И вот в тот прекрасный февральский день 1990-го Врубель, пьяный, слышит голоса — русские причем. Почему русские? Немца же обещали! А какой же это немец, если он по-русски?
Это и был Саша Бродовский. Москвич, еще при Советах уехавший в Германию. И там прославился тем, что сделал первую в (Восточном) Берлине выставку русского авангарда! Ранее в ГДР не было ничего такого, не разрешали. Там при старом режиме авангард был под запретом.
В те годы в Берлине было абсолютно всё то же самое, что и в Москве, только хуже. В перестройку художники из ГДР заходили на московские выставки и говорили: «За это нас бы посадили сразу, не глядя… Нам разрешают экспрессионизм, но только чтоб не про Ленина, не про Горби и не про Хонекера».
И вот Врубель всё бросил — и по зову Бродовского помчался в Берлин. Как сделал бы на его месте каждый.
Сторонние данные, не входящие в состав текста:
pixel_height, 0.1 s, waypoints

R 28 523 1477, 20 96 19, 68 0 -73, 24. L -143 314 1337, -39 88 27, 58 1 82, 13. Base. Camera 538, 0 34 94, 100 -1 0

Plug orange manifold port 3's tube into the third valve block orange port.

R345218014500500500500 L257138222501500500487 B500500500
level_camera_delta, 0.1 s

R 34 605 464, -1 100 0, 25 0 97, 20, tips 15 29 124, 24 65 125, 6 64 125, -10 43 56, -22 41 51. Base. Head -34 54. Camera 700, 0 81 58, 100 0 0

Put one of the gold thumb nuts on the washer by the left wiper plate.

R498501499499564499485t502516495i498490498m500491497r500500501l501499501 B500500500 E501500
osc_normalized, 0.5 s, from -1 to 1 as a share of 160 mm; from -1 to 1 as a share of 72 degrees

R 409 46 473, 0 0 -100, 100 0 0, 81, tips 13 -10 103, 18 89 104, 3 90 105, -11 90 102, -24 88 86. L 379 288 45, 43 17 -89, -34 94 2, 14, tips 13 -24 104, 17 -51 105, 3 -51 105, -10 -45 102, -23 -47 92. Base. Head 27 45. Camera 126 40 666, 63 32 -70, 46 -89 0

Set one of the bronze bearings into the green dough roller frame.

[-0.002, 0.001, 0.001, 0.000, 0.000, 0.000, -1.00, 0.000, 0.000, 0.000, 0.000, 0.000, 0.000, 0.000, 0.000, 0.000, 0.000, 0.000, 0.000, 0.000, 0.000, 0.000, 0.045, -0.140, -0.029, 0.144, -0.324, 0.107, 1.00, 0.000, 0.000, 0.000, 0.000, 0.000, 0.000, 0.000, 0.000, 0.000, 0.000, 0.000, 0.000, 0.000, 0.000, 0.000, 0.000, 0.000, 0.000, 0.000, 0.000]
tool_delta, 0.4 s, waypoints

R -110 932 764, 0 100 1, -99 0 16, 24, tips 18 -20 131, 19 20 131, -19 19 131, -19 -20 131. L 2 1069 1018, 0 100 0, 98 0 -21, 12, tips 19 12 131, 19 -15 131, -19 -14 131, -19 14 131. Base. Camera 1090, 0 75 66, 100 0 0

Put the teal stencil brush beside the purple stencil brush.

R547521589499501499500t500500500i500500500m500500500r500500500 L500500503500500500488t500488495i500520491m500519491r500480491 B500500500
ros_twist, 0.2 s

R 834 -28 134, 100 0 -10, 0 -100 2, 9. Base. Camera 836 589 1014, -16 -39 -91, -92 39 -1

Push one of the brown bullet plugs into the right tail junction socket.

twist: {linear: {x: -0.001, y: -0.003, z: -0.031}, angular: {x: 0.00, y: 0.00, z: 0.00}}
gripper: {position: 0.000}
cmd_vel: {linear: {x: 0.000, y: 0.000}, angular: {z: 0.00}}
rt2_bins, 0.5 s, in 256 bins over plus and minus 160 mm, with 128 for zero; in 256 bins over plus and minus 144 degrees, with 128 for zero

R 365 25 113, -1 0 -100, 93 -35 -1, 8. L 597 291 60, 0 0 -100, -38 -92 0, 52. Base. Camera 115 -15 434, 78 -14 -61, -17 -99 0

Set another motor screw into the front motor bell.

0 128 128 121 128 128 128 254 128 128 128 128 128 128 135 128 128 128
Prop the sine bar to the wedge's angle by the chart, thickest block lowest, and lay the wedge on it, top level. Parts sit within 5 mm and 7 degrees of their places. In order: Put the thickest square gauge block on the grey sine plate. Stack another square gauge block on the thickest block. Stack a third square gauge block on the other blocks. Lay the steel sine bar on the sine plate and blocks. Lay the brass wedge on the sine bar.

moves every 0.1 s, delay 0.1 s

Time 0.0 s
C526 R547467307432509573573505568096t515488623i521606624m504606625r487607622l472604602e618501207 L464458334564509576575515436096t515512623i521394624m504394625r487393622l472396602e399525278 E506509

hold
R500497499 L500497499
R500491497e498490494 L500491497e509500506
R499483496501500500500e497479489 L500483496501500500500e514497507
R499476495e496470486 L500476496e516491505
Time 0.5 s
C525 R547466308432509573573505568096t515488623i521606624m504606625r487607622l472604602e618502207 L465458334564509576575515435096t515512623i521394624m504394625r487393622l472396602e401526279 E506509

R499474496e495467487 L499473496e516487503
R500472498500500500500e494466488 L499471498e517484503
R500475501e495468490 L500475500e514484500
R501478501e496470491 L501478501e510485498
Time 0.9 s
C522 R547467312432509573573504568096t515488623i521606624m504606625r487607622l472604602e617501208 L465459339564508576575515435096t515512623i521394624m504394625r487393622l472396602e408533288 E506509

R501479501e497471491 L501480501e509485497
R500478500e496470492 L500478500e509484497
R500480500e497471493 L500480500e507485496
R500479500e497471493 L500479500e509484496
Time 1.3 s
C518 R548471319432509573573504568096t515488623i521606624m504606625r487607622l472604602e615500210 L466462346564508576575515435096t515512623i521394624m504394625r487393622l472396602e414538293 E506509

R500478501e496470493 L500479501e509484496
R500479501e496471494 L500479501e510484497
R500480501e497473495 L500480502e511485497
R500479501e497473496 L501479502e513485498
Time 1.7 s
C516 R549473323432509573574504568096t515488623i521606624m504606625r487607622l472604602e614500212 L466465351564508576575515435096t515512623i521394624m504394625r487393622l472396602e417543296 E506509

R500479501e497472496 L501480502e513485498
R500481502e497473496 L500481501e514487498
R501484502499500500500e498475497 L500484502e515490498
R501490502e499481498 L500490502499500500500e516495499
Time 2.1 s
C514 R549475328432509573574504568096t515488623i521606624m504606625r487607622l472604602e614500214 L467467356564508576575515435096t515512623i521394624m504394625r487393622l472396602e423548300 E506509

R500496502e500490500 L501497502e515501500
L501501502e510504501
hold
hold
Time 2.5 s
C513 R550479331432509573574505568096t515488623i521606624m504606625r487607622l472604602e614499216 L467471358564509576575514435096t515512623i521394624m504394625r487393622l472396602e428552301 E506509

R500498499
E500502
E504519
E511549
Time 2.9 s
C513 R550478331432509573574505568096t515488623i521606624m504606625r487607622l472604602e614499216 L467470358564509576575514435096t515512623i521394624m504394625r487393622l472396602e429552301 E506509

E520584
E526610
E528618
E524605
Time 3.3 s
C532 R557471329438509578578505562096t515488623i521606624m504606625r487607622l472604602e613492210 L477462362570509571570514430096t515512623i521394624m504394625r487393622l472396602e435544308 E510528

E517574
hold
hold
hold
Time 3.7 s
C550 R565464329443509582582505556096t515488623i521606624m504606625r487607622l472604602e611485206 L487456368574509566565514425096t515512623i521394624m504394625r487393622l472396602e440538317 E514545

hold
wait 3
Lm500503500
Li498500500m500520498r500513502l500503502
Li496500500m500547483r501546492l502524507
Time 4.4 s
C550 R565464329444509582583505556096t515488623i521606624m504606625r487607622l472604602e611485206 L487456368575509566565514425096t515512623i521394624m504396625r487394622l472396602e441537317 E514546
Галерист встретил своего нового художника на вокзале и первым делом отвез к той самой знаменитой стене, которая должна была прославить обоих…
Довольно быстро некая важная тетенька закрепила за ними место на стене — между метро Warschauerstr и Ostbahnhof. За это художник на 50 лет передал ей авторские права на всё тут нарисованное.
Но главное и самое знаменательное было то, что тетка даром выдала бедному русскому художнику фасадные краски и кисти, всё это — made in West Germany! И стремянку, тоже фирменную, западногерманскую!
Галерист же, как ему и положено, заботился о своем художнике: привозил на объект судки — суп и второе.
— Я никогда в жизни в таких роскошных условиях не рисовал. Точно! — умилялся автор знаменитого поцелуя.
Это была просто сказка: в январе 1990-го Врубель и Пригов смеялись — ахаха, на стене нарисовать поцелуй! — а в июне того же самого года изображение уже красовалось на Берлинской стене.
И вот, наконец, торжественное открытие раскрашенной стены. Фурор! Пресса слетелась со всей Германии! Слава, щастье, шум!
Это хорошо. А с деньгами что? Посыпались они на счастливчика?
Не сказать…
— В чем проблема русского искусства? — спрашивает меня Врубель. И сам же отвечает: — В том, что никто из наших не втусовался на Западе. Кроме Кабакова, который живет в Америке. И Володи Сычева — фотографа, который из Москвы переселился в Париж, а после в Берлин. Но это исключения! Втусоваться же можно двумя путями. Либо ты выпиваешь и/или спишь с Уорхолом — либо еще каким-то хитрым способом прославляешься.
Миллионерами в нашей профессии стали только затусованные люди. Есть международная тусовка — дилеры, галеристы, разные хедж-фонды, которые за всем этим стоят… Естественно, аукционные дома влияют на процесс. Попал ты в эту тусовку — получаешь шанс разбогатеть… Однако тут вот какая беда: я, в отличие от Энди Уорхола, не коммерсант. А тот в начале придумал не арт-бизнес — но бизнес-арт. Он сделал открытие: искусство должно быть тиражным. И эту концепцию навязал всему миру! Теперь благодаря ему тиражные вещи стоят денег. Уорхол, он же сначала придумывает бизнес, а потом подкладывает под него искусство. Американец! Такой он человек… А у нас не получилось с деньгами — ну да и хер с ними. Хотя некоторые считают меня состоятельным человеком. Как же, две мои картинки на Сотбисе ушли по 100 000 за каждую. Акрил на ДСП. Но, увы, продал их не я. Они у меня были куплены в свое время, в 1992-м, за 6 000, а аукционный дом их вот так перепродал.